We are hiring an engineer who has personally built and optimized distributed training systems for large AI models and has deep, real-world experience optimizing GPU workloads specifically on Google Cloud.

This is not a research role, not a general ML engineer role, and not cloud-agnostic.

Core Responsibilities

Distributed Training (Foundation-Scale)

Build and operate multi-node, multi-GPU distributed training systems (16128+ GPUs).
Implement and tune:
PyTorch Distributed (DDP, FSDP, TorchElastic)
DeepSpeed (ZeRO-2 / ZeRO-3, CPU/NVMe offload)
Hybrid parallelism (data, tensor, pipeline)
Create reusable distributed training frameworks and templates for large models.
Handle checkpoint sharding, failure recovery, and elastic scaling.

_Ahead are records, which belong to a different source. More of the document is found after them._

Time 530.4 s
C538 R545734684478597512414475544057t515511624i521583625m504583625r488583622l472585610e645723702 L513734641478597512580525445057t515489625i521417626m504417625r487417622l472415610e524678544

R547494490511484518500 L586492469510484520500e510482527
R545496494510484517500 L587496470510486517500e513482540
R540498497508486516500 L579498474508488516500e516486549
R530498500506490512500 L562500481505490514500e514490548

GPU Optimization (Google Cloud Only)

Optimize GPU utilization and cost on Google Cloud GPUs:
A100, H100, L4
Achieve high utilization through:
Mixed precision (FP16 / BF16)
Gradient checkpointing
Memory optimization and recomputation
Tune NCCL communication (All-Reduce, All-Gather) for multi-node GCP clusters.
Reduce GPU idle time and cost per training run.

Google Cloud Execution

Run and optimize training jobs using:
Vertex AI custom training
GKE with GPU node pools
Compute Engine GPU VMs
Optimize GPU scheduling, scaling, and placement.
Use preemptible GPUs safely for large training jobs.

Performance Profiling

Profile and debug GPU workloads using:
NVIDIA Nsight Systems / Compute
DCGM
Identify compute, memory, and communication bottlenecks.
Produce performance benchmarks and optimization reports.

Required Experience (Recruiter Screening Criteria)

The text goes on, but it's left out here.